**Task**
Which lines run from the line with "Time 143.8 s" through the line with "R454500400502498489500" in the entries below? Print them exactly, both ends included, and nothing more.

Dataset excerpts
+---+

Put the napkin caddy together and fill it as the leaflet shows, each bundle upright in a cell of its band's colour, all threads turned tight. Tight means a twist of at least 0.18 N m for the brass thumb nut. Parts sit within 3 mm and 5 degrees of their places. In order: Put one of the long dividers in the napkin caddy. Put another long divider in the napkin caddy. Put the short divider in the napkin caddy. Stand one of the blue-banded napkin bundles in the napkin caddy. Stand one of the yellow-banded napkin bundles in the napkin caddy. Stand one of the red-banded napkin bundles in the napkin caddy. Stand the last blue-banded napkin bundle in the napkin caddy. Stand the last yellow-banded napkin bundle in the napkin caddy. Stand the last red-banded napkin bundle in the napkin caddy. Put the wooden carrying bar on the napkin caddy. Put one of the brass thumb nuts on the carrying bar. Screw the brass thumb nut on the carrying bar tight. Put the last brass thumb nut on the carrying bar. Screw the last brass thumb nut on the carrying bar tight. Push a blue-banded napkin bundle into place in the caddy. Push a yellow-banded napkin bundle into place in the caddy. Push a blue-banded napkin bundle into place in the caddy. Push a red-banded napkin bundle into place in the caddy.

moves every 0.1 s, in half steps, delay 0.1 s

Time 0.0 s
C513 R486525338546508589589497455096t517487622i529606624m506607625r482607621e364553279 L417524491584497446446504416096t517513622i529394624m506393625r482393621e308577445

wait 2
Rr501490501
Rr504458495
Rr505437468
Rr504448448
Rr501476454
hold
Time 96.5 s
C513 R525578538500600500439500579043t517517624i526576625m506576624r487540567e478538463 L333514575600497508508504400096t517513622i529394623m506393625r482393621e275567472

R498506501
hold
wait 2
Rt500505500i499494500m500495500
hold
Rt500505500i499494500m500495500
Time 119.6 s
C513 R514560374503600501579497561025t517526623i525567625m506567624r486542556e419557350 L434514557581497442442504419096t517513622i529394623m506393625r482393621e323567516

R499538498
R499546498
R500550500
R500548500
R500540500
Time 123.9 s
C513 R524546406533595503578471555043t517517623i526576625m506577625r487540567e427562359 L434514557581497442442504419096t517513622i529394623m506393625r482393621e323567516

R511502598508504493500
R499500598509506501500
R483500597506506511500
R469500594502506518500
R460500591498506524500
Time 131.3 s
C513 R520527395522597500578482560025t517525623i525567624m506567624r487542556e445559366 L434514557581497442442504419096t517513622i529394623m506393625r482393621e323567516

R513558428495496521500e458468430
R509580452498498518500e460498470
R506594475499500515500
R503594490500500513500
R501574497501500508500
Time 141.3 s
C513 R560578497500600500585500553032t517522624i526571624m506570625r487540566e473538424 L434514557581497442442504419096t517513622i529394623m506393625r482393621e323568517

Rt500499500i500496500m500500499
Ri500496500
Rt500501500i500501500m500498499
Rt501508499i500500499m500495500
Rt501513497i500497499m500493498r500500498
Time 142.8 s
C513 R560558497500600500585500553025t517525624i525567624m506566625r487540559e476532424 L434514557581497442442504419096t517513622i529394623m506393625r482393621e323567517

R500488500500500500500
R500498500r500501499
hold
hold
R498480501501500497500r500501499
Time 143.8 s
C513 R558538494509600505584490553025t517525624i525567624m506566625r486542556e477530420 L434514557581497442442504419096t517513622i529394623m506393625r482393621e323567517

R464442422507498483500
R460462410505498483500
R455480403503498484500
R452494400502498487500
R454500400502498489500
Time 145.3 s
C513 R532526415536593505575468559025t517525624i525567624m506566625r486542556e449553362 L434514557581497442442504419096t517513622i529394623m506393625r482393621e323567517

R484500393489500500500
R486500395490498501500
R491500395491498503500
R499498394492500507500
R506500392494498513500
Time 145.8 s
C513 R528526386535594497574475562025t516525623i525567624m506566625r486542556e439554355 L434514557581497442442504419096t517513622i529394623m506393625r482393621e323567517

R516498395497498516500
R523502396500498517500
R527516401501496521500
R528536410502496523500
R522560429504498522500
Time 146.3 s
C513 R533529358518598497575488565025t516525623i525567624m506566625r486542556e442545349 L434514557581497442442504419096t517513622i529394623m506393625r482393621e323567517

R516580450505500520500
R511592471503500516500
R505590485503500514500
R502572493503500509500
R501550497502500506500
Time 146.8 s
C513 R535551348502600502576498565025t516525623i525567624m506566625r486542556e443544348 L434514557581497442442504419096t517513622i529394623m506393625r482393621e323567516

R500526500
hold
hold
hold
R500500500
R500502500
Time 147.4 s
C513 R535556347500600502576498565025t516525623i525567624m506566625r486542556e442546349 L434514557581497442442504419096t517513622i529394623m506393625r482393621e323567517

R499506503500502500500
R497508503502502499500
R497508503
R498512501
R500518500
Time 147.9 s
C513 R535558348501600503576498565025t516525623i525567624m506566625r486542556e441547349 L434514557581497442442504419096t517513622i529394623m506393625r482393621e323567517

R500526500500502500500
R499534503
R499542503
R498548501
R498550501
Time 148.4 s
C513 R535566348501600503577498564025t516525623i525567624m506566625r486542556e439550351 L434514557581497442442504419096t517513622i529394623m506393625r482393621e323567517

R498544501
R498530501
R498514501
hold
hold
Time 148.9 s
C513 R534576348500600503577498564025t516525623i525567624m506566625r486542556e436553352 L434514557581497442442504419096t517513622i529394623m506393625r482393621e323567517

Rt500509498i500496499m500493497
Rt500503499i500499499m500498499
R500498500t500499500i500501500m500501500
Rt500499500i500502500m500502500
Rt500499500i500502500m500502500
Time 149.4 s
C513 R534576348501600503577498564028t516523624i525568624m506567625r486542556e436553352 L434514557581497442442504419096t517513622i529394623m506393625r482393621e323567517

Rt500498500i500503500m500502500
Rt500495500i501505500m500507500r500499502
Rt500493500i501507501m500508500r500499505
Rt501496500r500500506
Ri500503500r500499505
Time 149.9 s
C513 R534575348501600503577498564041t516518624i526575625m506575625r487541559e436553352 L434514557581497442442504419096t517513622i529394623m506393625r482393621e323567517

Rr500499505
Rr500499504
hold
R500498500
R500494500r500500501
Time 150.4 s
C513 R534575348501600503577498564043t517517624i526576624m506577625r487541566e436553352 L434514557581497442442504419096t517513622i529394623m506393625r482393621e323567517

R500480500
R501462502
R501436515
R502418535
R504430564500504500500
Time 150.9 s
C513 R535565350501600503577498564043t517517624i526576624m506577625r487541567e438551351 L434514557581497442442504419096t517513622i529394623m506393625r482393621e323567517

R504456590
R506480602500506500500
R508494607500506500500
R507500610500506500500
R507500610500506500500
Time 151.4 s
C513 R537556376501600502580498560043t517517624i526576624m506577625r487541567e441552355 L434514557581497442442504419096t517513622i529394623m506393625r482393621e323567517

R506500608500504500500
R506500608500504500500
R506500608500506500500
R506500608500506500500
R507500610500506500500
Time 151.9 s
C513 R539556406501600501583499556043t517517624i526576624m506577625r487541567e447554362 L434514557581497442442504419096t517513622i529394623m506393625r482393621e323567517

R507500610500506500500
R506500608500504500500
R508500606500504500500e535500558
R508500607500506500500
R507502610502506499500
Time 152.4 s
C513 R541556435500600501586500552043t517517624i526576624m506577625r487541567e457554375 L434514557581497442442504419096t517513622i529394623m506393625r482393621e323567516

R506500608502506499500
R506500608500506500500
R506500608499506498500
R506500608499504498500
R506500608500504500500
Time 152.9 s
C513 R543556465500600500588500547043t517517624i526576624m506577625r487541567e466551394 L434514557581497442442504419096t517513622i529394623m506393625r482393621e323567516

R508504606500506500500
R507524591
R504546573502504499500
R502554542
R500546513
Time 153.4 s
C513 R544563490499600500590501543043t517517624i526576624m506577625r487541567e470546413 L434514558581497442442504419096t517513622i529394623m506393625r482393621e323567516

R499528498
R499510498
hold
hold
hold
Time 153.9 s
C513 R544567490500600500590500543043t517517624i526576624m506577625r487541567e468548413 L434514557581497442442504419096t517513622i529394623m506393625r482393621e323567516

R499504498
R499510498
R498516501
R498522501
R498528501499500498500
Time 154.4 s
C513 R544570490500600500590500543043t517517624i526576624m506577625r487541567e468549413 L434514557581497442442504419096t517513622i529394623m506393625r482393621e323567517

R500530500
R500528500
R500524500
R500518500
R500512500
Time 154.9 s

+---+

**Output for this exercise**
Time 143.8 s
C513 R558538494509600505584490553025t517525624i525567624m506566625r486542556e477530420 L434514557581497442442504419096t517513622i529394623m506393625r482393621e323567517

R464442422507498483500
R460462410505498483500
R455480403503498484500
R452494400502498487500
R454500400502498489500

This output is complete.